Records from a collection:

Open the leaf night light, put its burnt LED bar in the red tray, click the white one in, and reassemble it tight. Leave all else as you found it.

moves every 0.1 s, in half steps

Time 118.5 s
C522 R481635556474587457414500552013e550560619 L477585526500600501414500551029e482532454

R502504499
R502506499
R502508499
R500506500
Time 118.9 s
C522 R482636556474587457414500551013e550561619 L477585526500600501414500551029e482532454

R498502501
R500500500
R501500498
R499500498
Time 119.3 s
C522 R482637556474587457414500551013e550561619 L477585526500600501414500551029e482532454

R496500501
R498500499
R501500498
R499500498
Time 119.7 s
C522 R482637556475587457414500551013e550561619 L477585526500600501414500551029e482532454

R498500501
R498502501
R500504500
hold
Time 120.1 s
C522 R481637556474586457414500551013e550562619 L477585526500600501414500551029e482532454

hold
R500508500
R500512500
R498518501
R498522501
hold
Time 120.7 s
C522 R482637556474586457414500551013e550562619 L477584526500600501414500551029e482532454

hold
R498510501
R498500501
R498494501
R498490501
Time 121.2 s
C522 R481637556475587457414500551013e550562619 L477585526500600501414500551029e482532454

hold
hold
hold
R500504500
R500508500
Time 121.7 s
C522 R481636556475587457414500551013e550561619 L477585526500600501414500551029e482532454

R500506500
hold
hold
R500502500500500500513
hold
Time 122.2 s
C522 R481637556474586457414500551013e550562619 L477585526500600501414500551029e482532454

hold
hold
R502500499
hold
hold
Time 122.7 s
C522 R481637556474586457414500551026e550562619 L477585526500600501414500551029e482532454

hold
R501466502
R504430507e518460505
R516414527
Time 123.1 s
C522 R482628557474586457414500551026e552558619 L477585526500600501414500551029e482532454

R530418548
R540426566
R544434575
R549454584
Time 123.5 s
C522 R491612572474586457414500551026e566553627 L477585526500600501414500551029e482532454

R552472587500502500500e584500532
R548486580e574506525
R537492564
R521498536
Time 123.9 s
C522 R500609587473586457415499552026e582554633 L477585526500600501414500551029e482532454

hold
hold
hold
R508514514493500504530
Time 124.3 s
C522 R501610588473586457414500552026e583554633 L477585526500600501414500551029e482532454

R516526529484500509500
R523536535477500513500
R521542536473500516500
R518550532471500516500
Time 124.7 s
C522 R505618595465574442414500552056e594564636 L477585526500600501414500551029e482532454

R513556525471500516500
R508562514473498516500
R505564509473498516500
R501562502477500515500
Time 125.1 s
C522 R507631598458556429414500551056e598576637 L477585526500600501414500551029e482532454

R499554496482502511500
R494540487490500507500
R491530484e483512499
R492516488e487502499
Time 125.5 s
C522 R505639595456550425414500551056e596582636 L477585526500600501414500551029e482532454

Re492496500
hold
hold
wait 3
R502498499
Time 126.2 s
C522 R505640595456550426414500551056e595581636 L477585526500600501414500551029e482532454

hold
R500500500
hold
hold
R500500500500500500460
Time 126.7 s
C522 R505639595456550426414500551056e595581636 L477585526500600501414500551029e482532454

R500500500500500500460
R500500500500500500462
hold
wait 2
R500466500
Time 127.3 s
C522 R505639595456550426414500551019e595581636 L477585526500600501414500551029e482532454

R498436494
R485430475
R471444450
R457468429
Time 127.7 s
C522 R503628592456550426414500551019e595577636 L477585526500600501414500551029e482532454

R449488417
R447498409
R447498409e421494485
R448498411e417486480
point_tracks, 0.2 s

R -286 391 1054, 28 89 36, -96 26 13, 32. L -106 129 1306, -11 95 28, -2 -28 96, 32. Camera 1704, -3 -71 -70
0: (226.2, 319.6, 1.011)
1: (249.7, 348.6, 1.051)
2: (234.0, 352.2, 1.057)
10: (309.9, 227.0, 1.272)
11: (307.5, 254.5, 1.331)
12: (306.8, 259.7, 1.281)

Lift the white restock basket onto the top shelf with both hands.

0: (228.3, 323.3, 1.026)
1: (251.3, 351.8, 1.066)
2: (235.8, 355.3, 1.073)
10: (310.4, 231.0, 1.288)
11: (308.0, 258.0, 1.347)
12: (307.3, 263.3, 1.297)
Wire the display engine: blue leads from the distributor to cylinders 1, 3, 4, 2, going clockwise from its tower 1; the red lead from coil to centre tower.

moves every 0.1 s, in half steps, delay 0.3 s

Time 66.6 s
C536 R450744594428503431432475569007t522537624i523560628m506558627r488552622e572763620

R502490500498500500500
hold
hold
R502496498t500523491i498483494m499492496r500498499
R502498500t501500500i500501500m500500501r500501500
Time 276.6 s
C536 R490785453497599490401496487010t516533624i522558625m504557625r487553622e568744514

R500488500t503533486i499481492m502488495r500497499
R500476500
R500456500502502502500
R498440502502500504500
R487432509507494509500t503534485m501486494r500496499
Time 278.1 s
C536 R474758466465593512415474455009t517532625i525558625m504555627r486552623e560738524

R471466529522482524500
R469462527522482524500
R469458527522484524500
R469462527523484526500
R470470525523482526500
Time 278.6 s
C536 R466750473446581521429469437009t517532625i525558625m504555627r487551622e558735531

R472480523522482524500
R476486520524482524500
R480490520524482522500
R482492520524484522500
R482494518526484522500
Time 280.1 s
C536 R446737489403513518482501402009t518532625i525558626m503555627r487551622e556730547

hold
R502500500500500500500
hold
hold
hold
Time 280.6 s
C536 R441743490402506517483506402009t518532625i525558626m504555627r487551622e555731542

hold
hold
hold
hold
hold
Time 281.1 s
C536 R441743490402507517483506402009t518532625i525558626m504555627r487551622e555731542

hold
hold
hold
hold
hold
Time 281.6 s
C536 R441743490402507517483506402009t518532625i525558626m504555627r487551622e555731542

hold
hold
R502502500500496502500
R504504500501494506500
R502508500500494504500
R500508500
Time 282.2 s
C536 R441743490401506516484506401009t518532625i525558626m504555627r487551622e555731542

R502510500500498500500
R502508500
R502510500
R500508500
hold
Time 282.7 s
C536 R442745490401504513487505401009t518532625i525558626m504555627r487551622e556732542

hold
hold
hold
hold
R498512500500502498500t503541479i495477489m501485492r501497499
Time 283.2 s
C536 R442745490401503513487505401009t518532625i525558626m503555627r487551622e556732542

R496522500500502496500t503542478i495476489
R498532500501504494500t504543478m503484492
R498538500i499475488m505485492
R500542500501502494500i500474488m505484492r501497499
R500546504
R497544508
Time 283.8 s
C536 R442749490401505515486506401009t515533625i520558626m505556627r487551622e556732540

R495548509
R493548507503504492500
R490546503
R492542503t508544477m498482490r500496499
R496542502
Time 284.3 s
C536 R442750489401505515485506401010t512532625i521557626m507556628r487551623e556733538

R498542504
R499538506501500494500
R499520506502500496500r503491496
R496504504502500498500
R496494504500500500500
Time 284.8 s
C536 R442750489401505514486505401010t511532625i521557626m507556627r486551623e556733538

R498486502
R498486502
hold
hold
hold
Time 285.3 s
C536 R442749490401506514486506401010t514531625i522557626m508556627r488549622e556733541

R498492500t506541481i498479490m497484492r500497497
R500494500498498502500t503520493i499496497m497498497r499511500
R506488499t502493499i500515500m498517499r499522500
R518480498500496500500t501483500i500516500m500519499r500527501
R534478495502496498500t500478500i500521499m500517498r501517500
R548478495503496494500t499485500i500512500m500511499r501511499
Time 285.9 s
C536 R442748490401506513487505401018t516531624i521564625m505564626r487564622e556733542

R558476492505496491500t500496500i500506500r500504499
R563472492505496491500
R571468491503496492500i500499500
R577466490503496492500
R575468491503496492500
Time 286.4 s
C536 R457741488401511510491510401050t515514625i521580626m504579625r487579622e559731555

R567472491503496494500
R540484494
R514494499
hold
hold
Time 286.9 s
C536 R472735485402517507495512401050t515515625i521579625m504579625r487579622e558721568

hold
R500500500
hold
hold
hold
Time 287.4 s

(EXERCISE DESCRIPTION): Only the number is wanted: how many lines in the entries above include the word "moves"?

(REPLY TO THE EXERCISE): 2